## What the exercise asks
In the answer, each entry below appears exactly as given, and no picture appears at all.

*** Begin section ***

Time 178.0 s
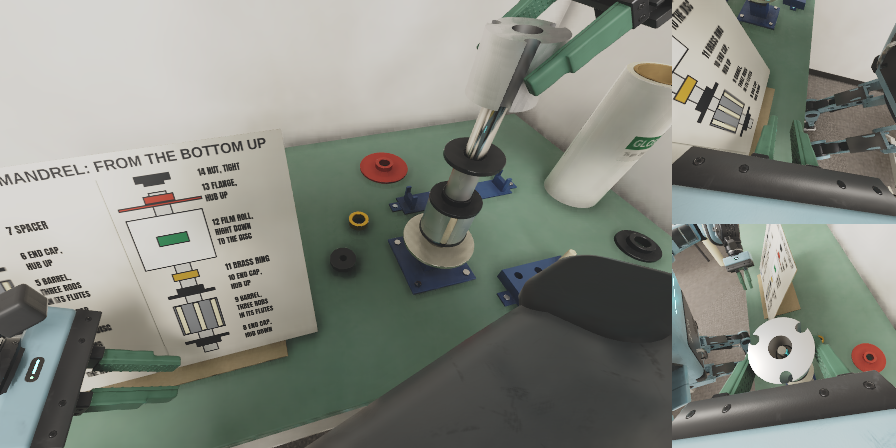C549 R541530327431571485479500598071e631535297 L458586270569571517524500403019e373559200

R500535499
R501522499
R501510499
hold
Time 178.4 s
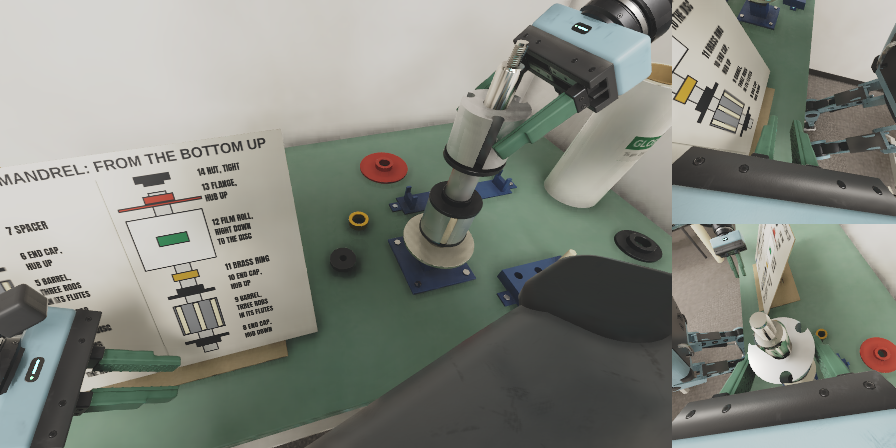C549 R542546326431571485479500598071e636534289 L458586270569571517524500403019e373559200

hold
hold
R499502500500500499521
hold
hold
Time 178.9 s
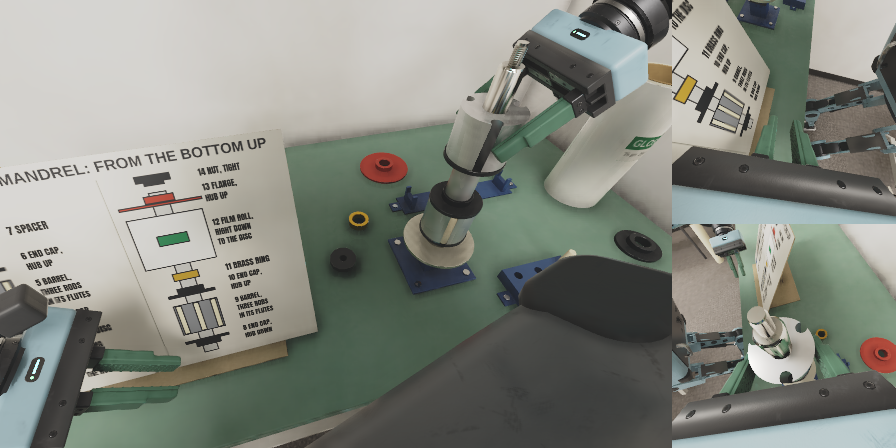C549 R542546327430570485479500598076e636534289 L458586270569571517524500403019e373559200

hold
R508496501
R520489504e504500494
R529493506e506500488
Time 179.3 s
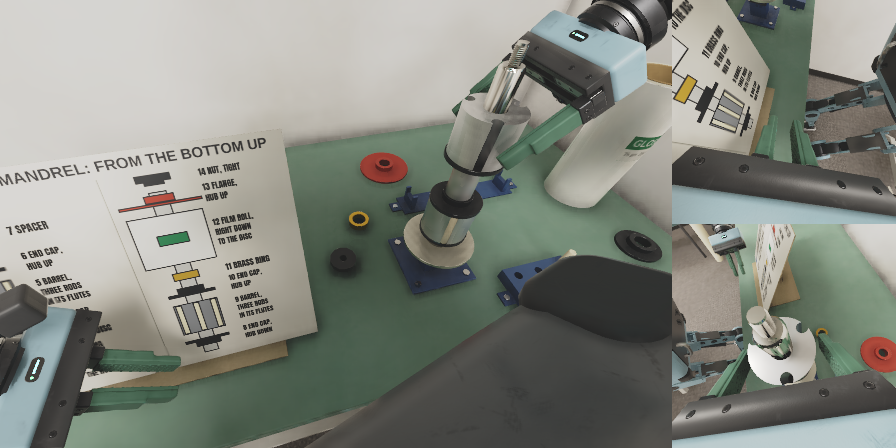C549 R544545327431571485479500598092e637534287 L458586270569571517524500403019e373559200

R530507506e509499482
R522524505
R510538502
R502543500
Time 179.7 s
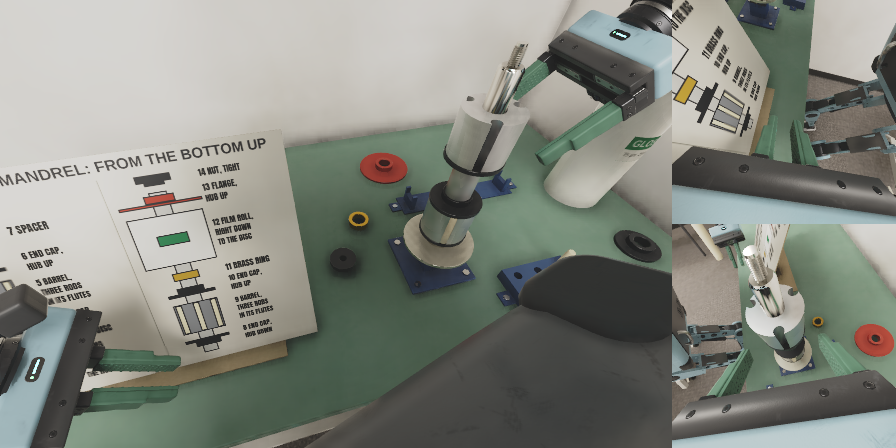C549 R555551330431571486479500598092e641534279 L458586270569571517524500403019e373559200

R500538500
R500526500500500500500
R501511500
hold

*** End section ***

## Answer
Time 178.0 s
C549 R541530327431571485479500598071e631535297 L458586270569571517524500403019e373559200

R500535499
R501522499
R501510499
hold
Time 178.4 s
C549 R542546326431571485479500598071e636534289 L458586270569571517524500403019e373559200

hold
hold
R499502500500500499521
hold
hold
Time 178.9 s
C549 R542546327430570485479500598076e636534289 L458586270569571517524500403019e373559200

hold
R508496501
R520489504e504500494
R529493506e506500488
Time 179.3 s
C549 R544545327431571485479500598092e637534287 L458586270569571517524500403019e373559200

R530507506e509499482
R522524505
R510538502
R502543500
Time 179.7 s
C549 R555551330431571486479500598092e641534279 L458586270569571517524500403019e373559200

R500538500
R500526500500500500500
R501511500
hold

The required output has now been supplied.